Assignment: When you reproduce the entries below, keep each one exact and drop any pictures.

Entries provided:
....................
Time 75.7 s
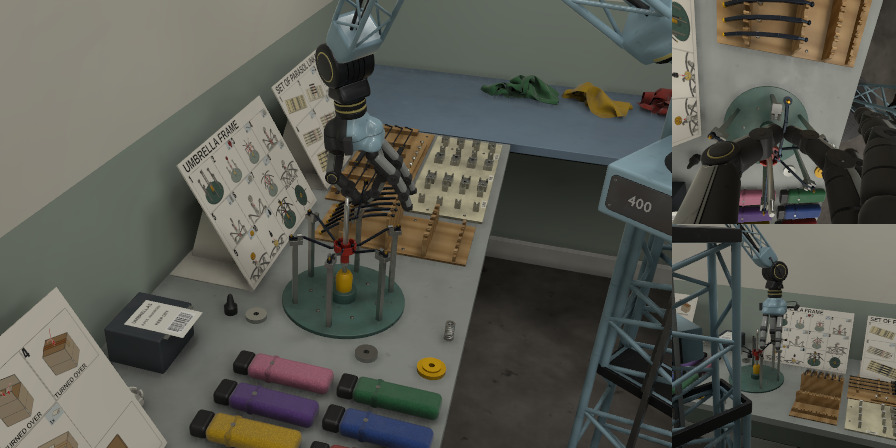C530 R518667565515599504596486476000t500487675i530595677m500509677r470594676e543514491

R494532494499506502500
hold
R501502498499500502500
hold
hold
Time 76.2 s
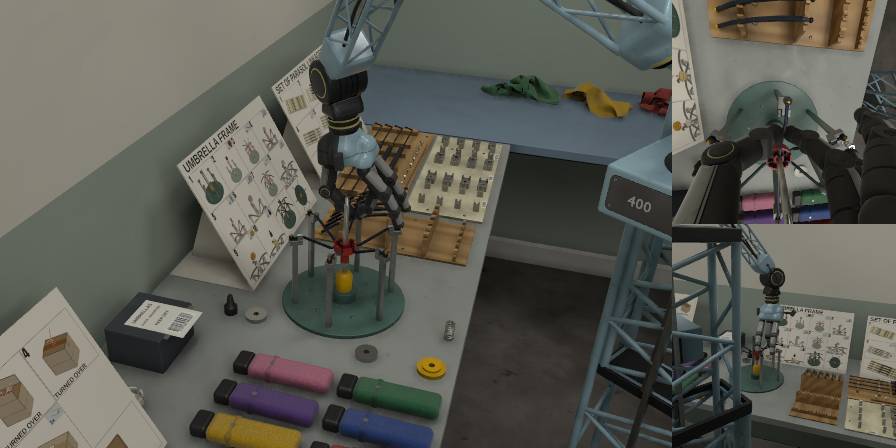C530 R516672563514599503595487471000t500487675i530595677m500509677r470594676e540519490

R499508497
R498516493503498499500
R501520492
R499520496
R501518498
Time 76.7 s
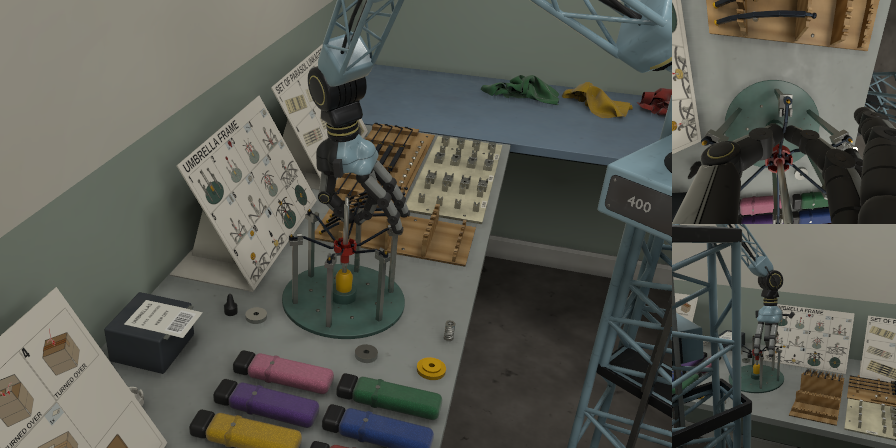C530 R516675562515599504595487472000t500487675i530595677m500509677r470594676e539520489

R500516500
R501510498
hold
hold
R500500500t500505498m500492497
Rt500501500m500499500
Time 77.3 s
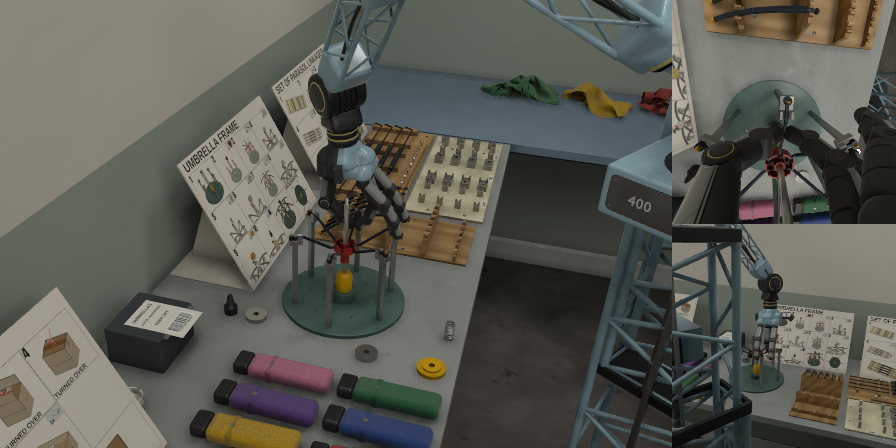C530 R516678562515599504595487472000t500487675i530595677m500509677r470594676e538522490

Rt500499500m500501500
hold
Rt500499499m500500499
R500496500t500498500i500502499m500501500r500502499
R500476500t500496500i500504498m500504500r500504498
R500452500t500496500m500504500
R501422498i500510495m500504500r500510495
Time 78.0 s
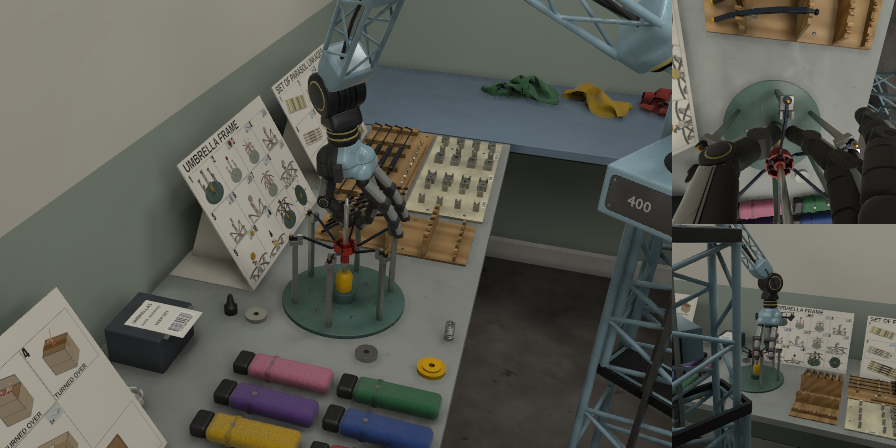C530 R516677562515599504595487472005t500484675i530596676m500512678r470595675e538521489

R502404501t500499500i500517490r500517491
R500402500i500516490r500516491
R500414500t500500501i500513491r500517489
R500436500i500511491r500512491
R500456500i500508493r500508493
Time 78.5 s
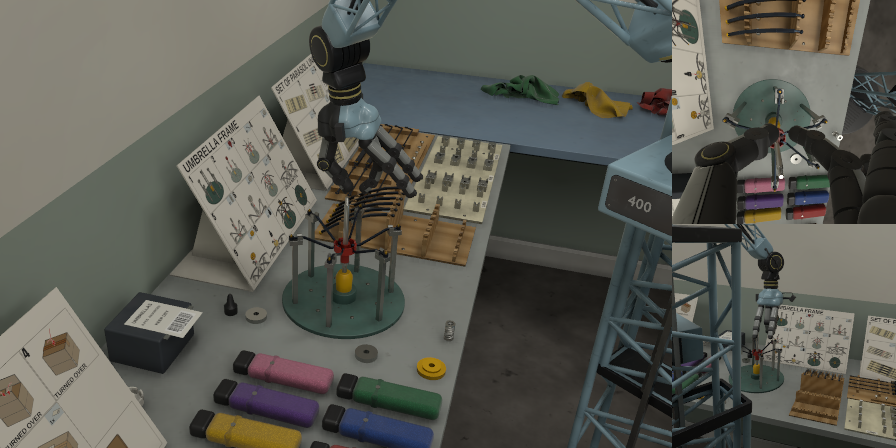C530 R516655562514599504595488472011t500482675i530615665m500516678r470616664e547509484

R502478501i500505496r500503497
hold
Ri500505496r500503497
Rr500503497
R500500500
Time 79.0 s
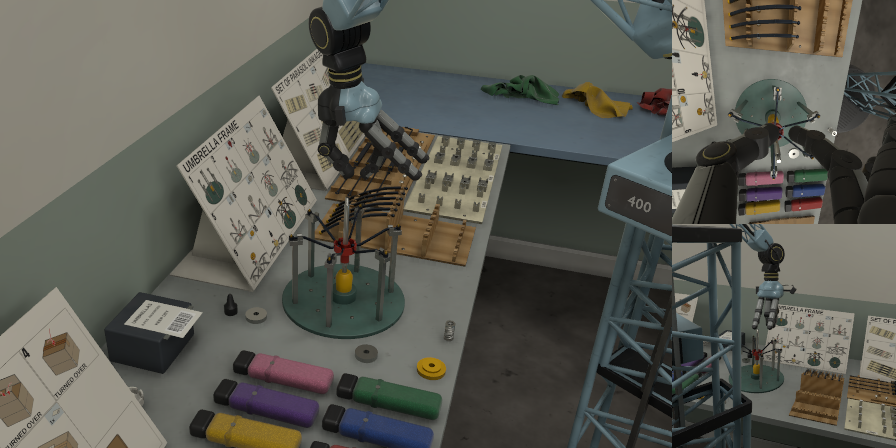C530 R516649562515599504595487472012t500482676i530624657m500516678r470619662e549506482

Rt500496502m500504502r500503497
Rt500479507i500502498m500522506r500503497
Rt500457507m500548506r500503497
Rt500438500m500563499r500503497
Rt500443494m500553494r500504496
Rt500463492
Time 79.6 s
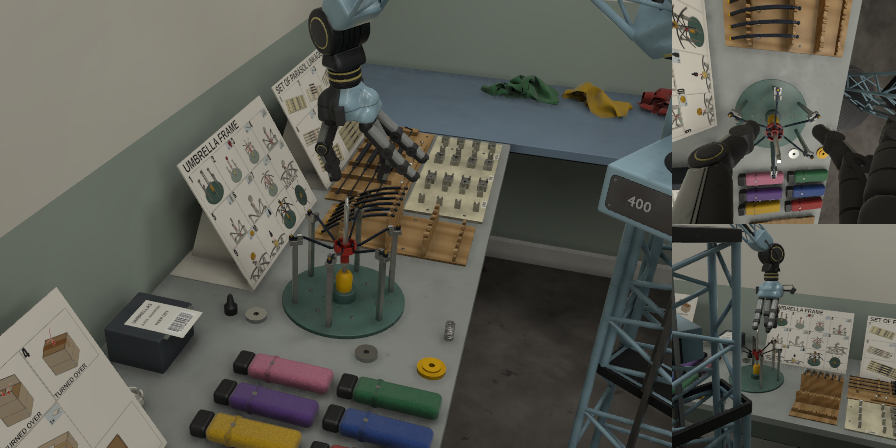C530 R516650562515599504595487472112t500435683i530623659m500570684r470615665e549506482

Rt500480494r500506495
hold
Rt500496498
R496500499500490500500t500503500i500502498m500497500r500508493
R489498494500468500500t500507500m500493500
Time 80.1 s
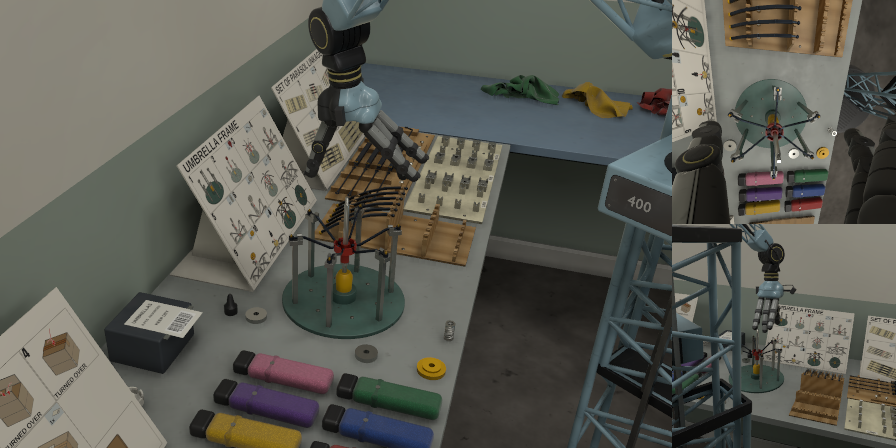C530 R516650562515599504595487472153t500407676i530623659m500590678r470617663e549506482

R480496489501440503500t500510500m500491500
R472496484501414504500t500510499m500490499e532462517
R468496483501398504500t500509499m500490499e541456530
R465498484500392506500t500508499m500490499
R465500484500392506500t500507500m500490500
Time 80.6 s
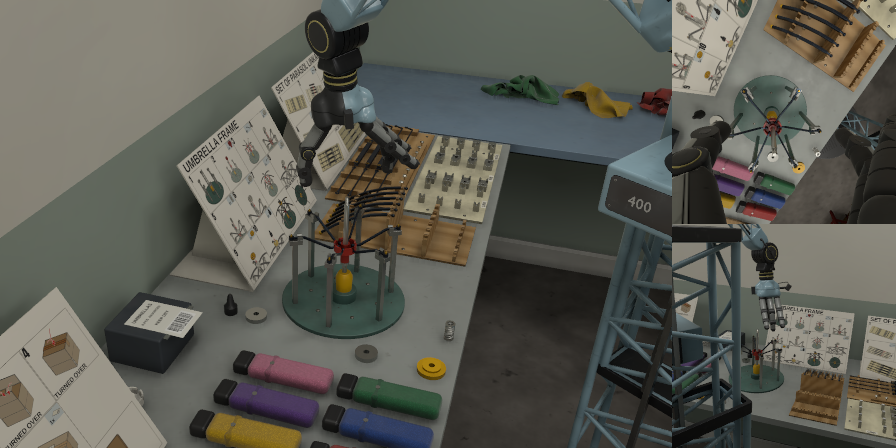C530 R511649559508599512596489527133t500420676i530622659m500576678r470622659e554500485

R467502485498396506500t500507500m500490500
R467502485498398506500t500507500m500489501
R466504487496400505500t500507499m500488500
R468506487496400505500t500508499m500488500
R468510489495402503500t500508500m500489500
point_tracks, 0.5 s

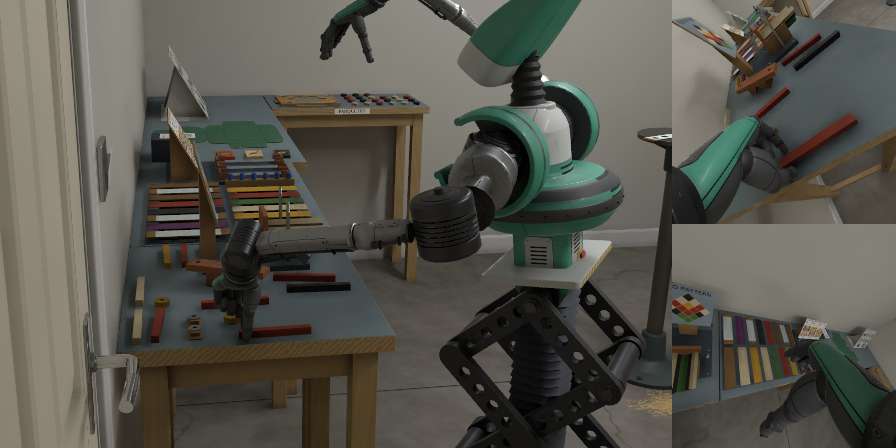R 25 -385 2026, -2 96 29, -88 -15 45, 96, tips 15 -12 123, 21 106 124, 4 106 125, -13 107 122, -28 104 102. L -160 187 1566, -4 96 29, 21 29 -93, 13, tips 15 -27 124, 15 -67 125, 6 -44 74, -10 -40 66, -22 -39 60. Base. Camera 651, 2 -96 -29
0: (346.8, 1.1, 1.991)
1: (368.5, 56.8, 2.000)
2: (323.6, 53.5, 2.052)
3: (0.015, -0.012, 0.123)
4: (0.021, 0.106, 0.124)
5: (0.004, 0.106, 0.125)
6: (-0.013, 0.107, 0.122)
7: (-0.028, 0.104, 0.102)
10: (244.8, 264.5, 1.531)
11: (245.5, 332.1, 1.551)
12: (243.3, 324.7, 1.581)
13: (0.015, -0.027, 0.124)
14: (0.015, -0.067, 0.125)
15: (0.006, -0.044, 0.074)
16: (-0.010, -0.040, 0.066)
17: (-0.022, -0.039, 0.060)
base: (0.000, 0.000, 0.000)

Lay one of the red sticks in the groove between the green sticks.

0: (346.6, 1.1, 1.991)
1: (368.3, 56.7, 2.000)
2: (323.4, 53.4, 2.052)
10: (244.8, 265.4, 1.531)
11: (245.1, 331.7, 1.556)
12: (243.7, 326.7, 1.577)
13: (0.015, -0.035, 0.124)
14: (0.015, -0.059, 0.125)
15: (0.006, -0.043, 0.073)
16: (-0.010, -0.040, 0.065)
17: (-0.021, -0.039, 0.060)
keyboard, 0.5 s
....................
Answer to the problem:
Time 75.7 s
C530 R518667565515599504596486476000t500487675i530595677m500509677r470594676e543514491

R494532494499506502500
hold
R501502498499500502500
hold
hold
Time 76.2 s
C530 R516672563514599503595487471000t500487675i530595677m500509677r470594676e540519490

R499508497
R498516493503498499500
R501520492
R499520496
R501518498
Time 76.7 s
C530 R516675562515599504595487472000t500487675i530595677m500509677r470594676e539520489

R500516500
R501510498
hold
hold
R500500500t500505498m500492497
Rt500501500m500499500
Time 77.3 s
C530 R516678562515599504595487472000t500487675i530595677m500509677r470594676e538522490

Rt500499500m500501500
hold
Rt500499499m500500499
R500496500t500498500i500502499m500501500r500502499
R500476500t500496500i500504498m500504500r500504498
R500452500t500496500m500504500
R501422498i500510495m500504500r500510495
Time 78.0 s
C530 R516677562515599504595487472005t500484675i530596676m500512678r470595675e538521489

R502404501t500499500i500517490r500517491
R500402500i500516490r500516491
R500414500t500500501i500513491r500517489
R500436500i500511491r500512491
R500456500i500508493r500508493
Time 78.5 s
C530 R516655562514599504595488472011t500482675i530615665m500516678r470616664e547509484

R502478501i500505496r500503497
hold
Ri500505496r500503497
Rr500503497
R500500500
Time 79.0 s
C530 R516649562515599504595487472012t500482676i530624657m500516678r470619662e549506482

Rt500496502m500504502r500503497
Rt500479507i500502498m500522506r500503497
Rt500457507m500548506r500503497
Rt500438500m500563499r500503497
Rt500443494m500553494r500504496
Rt500463492
Time 79.6 s
C530 R516650562515599504595487472112t500435683i530623659m500570684r470615665e549506482

Rt500480494r500506495
hold
Rt500496498
R496500499500490500500t500503500i500502498m500497500r500508493
R489498494500468500500t500507500m500493500
Time 80.1 s
C530 R516650562515599504595487472153t500407676i530623659m500590678r470617663e549506482

R480496489501440503500t500510500m500491500
R472496484501414504500t500510499m500490499e532462517
R468496483501398504500t500509499m500490499e541456530
R465498484500392506500t500508499m500490499
R465500484500392506500t500507500m500490500
Time 80.6 s
C530 R511649559508599512596489527133t500420676i530622659m500576678r470622659e554500485

R467502485498396506500t500507500m500490500
R467502485498398506500t500507500m500489501
R466504487496400505500t500507499m500488500
R468506487496400505500t500508499m500488500
R468510489495402503500t500508500m500489500
point_tracks, 0.5 s

R 25 -385 2026, -2 96 29, -88 -15 45, 96, tips 15 -12 123, 21 106 124, 4 106 125, -13 107 122, -28 104 102. L -160 187 1566, -4 96 29, 21 29 -93, 13, tips 15 -27 124, 15 -67 125, 6 -44 74, -10 -40 66, -22 -39 60. Base. Camera 651, 2 -96 -29
0: (346.8, 1.1, 1.991)
1: (368.5, 56.8, 2.000)
2: (323.6, 53.5, 2.052)
3: (0.015, -0.012, 0.123)
4: (0.021, 0.106, 0.124)
5: (0.004, 0.106, 0.125)
6: (-0.013, 0.107, 0.122)
7: (-0.028, 0.104, 0.102)
10: (244.8, 264.5, 1.531)
11: (245.5, 332.1, 1.551)
12: (243.3, 324.7, 1.581)
13: (0.015, -0.027, 0.124)
14: (0.015, -0.067, 0.125)
15: (0.006, -0.044, 0.074)
16: (-0.010, -0.040, 0.066)
17: (-0.022, -0.039, 0.060)
base: (0.000, 0.000, 0.000)

Lay one of the red sticks in the groove between the green sticks.

0: (346.6, 1.1, 1.991)
1: (368.3, 56.7, 2.000)
2: (323.4, 53.4, 2.052)
10: (244.8, 265.4, 1.531)
11: (245.1, 331.7, 1.556)
12: (243.7, 326.7, 1.577)
13: (0.015, -0.035, 0.124)
14: (0.015, -0.059, 0.125)
15: (0.006, -0.043, 0.073)
16: (-0.010, -0.040, 0.065)
17: (-0.021, -0.039, 0.060)
keyboard, 0.5 s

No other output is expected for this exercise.